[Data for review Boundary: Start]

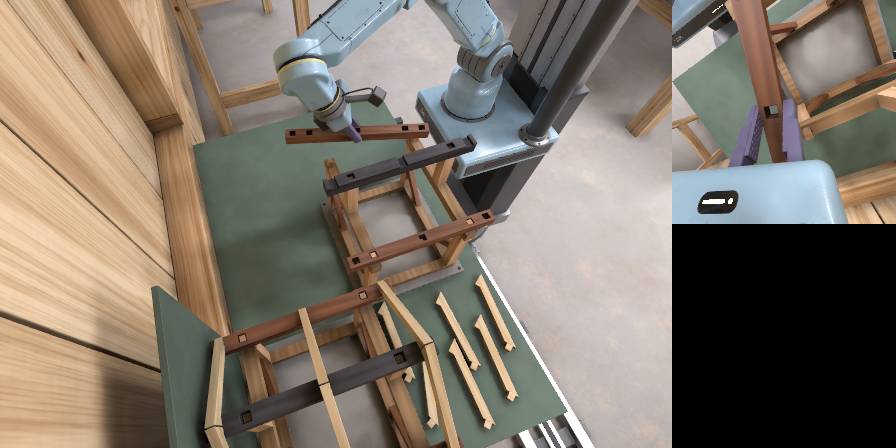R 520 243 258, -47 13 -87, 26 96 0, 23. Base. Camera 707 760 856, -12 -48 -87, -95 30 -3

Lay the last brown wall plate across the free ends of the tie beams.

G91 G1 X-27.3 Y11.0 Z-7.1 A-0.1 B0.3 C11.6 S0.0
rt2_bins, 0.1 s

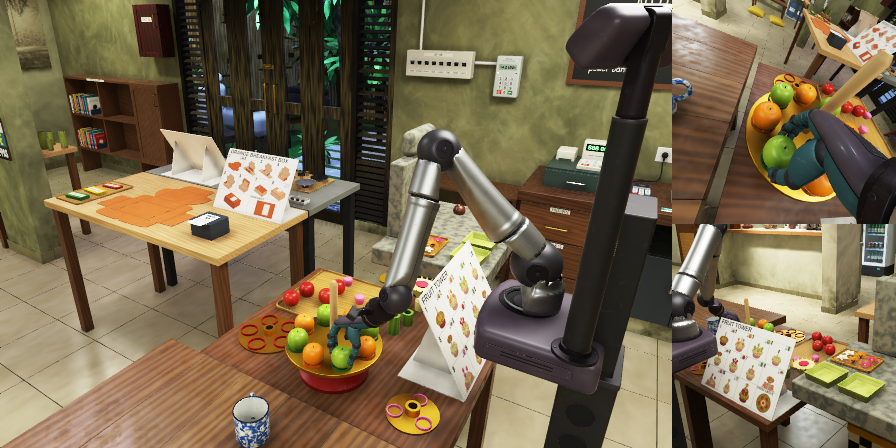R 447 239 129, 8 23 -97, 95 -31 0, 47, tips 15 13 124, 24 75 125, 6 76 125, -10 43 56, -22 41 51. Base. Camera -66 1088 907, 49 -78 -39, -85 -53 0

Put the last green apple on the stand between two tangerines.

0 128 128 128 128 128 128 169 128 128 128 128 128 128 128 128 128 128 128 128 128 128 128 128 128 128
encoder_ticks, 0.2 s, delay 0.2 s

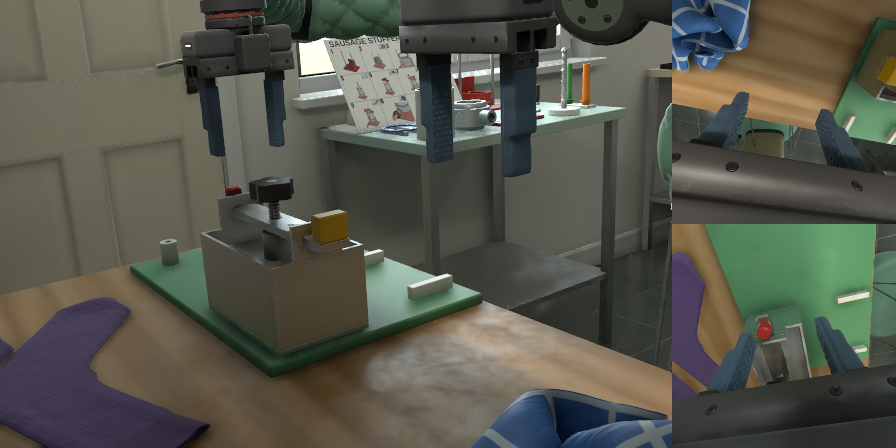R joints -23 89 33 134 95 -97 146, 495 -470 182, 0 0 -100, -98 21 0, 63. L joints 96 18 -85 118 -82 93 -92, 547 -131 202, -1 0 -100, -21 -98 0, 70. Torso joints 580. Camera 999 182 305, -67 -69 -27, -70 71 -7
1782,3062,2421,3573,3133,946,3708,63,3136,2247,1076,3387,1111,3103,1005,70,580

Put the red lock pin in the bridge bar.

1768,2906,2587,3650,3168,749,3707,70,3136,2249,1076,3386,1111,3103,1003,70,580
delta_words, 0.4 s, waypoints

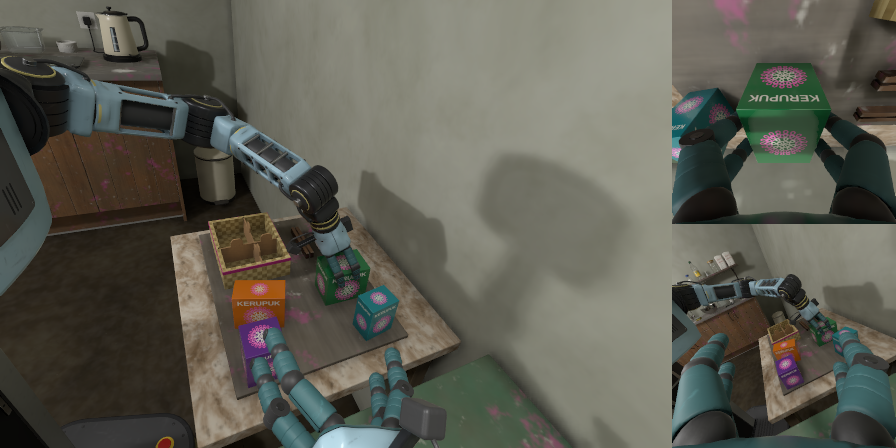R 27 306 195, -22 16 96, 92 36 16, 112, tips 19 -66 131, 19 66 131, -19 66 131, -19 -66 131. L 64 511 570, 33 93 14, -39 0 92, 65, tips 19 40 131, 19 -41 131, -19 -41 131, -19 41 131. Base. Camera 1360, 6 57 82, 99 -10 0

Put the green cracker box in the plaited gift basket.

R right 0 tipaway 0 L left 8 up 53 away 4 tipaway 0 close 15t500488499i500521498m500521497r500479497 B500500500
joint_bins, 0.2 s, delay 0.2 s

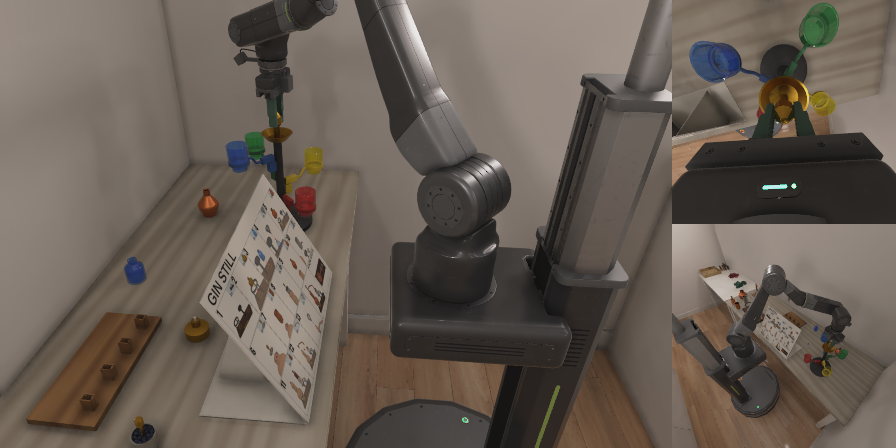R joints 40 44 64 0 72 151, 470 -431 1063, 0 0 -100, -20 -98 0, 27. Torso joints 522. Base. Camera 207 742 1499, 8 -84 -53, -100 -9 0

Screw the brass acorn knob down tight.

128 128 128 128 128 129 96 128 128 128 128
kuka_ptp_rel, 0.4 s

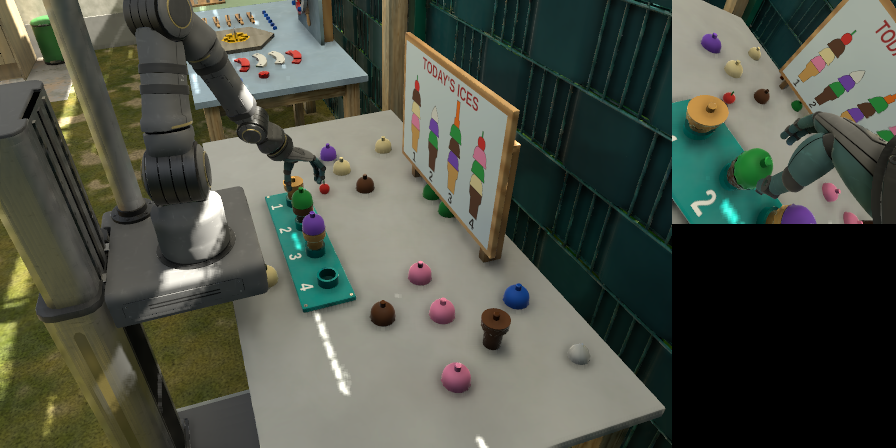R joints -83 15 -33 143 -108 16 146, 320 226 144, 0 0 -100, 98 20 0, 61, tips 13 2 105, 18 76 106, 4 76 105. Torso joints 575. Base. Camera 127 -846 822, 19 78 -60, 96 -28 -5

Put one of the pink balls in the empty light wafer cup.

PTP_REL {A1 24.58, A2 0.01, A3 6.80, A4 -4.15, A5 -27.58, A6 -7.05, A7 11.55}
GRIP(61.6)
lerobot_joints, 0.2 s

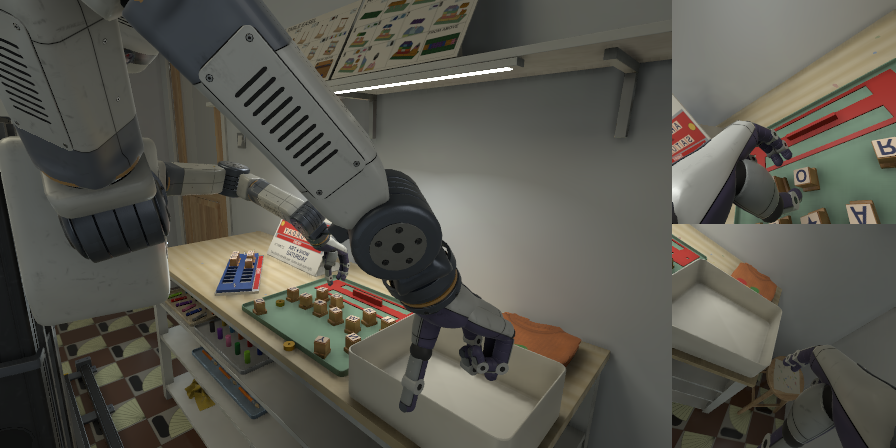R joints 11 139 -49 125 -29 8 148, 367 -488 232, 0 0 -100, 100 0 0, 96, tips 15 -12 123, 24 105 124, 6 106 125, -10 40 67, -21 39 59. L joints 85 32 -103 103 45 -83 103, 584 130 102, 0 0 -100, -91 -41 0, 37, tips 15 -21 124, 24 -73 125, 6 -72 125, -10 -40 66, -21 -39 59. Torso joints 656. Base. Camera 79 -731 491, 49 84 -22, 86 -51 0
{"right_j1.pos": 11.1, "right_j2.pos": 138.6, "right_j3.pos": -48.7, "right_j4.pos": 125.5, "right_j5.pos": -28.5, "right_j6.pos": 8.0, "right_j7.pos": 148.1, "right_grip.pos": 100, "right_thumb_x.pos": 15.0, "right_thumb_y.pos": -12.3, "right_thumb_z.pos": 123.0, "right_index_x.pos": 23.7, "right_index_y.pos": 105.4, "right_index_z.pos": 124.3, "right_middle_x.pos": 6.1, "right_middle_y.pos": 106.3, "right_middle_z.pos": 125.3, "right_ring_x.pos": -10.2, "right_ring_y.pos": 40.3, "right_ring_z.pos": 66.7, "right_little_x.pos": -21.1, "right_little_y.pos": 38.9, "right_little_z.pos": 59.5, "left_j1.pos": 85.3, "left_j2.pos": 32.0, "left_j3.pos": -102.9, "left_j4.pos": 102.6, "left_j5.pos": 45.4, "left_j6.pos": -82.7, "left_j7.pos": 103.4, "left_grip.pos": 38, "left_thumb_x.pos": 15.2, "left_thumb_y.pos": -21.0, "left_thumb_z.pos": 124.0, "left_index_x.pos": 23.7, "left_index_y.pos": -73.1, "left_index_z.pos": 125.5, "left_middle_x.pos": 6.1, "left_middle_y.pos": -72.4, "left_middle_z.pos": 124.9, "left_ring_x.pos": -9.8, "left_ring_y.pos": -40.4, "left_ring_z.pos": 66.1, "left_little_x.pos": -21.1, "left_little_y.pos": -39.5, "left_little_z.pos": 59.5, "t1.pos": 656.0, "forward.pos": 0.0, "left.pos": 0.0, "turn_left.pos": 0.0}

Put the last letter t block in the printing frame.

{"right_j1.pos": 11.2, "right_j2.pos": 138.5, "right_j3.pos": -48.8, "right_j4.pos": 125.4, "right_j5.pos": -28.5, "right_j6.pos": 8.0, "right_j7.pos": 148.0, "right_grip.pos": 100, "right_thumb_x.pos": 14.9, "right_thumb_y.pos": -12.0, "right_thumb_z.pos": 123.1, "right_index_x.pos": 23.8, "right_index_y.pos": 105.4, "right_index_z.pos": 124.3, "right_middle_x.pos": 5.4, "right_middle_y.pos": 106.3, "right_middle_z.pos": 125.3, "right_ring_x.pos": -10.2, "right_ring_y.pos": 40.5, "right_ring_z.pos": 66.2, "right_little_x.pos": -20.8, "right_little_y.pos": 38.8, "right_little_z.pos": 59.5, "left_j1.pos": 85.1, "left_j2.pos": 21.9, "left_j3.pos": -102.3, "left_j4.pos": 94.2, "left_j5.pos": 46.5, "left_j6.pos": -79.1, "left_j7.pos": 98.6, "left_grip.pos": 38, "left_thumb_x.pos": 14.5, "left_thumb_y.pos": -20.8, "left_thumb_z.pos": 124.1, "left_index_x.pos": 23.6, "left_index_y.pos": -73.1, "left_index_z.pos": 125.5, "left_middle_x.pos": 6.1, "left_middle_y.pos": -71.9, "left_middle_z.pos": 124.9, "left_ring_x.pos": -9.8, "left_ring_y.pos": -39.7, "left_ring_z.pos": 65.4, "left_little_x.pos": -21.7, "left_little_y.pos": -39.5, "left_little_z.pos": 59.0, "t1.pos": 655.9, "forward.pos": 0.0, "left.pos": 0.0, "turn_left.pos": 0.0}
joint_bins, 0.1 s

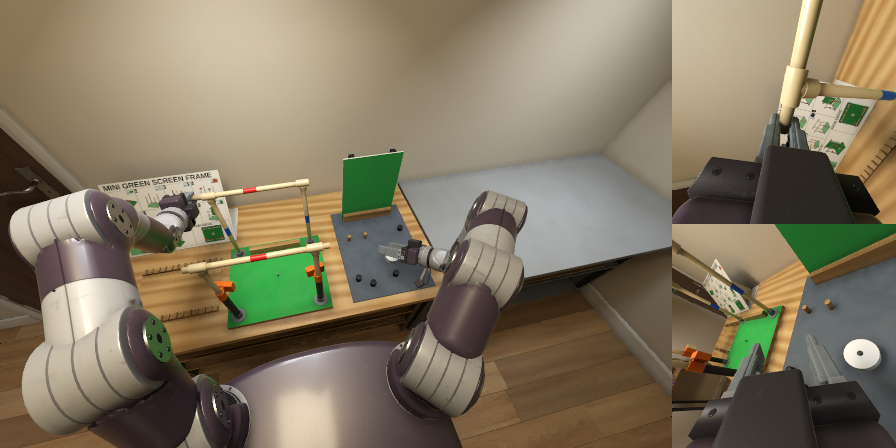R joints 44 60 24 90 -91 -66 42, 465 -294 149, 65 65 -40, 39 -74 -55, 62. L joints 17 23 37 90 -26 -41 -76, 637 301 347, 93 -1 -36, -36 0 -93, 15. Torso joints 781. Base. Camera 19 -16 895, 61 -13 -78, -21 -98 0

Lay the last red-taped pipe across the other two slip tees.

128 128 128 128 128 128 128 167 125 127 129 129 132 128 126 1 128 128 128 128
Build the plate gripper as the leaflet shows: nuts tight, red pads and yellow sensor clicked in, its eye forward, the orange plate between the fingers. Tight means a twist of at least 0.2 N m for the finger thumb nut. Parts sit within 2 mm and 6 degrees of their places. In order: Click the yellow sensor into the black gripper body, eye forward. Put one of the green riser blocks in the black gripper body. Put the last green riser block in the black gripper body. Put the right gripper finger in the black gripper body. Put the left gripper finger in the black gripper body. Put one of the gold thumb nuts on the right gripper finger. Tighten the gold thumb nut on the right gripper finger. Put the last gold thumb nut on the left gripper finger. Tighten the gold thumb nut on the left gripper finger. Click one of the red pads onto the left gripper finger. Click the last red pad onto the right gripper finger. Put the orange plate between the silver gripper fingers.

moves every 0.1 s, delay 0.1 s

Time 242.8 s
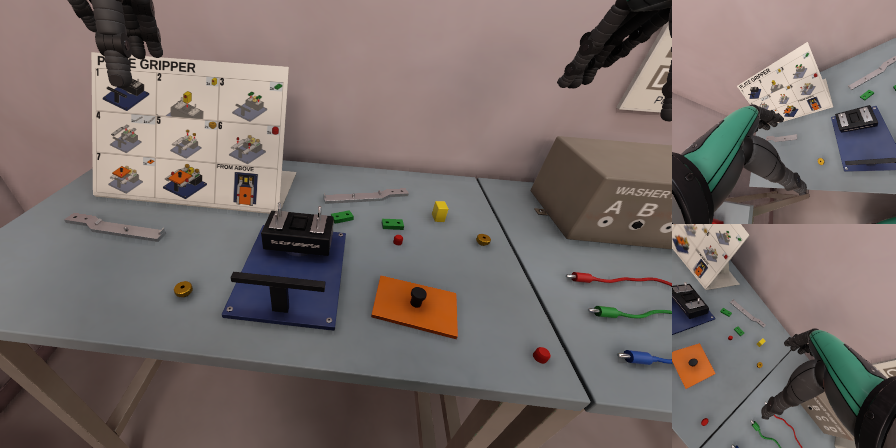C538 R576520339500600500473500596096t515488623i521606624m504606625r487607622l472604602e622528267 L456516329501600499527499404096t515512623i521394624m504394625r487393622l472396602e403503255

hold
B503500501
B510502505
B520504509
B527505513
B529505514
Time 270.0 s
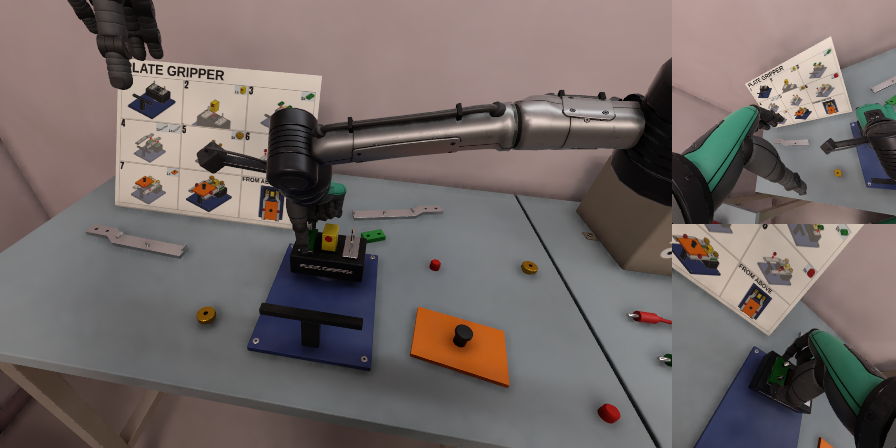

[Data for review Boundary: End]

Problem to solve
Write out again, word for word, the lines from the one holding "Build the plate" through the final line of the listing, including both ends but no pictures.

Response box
Build the plate gripper as the leaflet shows: nuts tight, red pads and yellow sensor clicked in, its eye forward, the orange plate between the fingers. Tight means a twist of at least 0.2 N m for the finger thumb nut. Parts sit within 2 mm and 6 degrees of their places. In order: Click the yellow sensor into the black gripper body, eye forward. Put one of the green riser blocks in the black gripper body. Put the last green riser block in the black gripper body. Put the right gripper finger in the black gripper body. Put the left gripper finger in the black gripper body. Put one of the gold thumb nuts on the right gripper finger. Tighten the gold thumb nut on the right gripper finger. Put the last gold thumb nut on the left gripper finger. Tighten the gold thumb nut on the left gripper finger. Click one of the red pads onto the left gripper finger. Click the last red pad onto the right gripper finger. Put the orange plate between the silver gripper fingers.

moves every 0.1 s, delay 0.1 s

Time 242.8 s
C538 R576520339500600500473500596096t515488623i521606624m504606625r487607622l472604602e622528267 L456516329501600499527499404096t515512623i521394624m504394625r487393622l472396602e403503255

hold
B503500501
B510502505
B520504509
B527505513
B529505514
Time 270.0 s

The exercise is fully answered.